Abstract
Introduction:
Cerebral arterial variations are commonly associated with cerebrovascular disease and should be considered during brain surgeries. Since some cerebrovascular diseases are seen in certain breeds, it seems that different distributions of cerebral arterial variations depend on race.
Aim:
The aim of this study was to determine the random incidence of vascular anomalies of the circle of Willis in autopsy of the cadavers.
Material and Methods:
In this study, 107 autopsy cadavers were examined. The brain was removed from the skull through standard autopsy procedures and with great care, the circles of Willis were evaluated, their main branches were accurately dissected, their anatomy was examined using a glass plate and variations were recorded.
Results:
The mean age of the cadavers was 57.77 years, and 72.9% of them were male. The forms of circle of Willis of the cadavers were categorized according to the Lazort classification, from which 48.6% had form 1,39.3% form 4, and 12.1% form 6. Out of all patients, 51.4% had hypoplasia and 67.3% had asymmetry.
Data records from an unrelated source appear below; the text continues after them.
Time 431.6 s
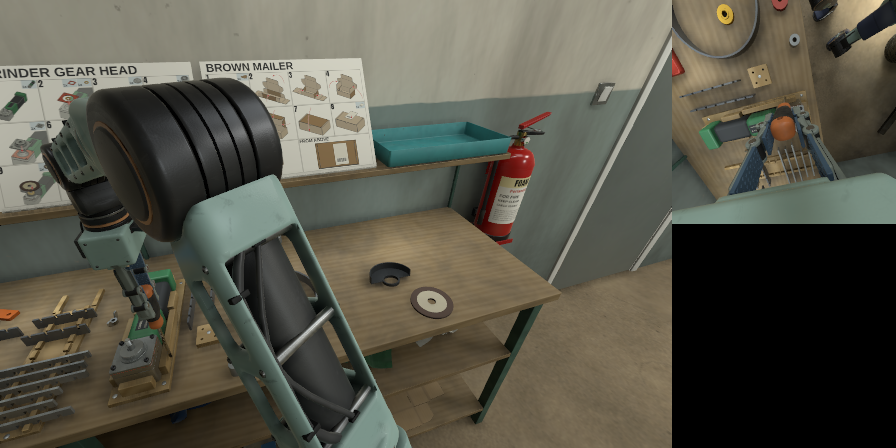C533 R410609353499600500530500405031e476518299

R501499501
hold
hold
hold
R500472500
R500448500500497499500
There was a significant relationship between asymmetric incidence and the age of cadavers, the incidence of hypoplasia and sex of the cadavers, and the forms of the circle of Willis and the diameter of segment (p<0.05).
Conclusion:
Due to the high incidence of asymmetry (67.3%) and hypoplasia (51.5%), it seems necessary to perform a complete review of the details of cerebrovascular anatomy in any surgical intervention around the circle of Willis, especially in vascular lesions of this area.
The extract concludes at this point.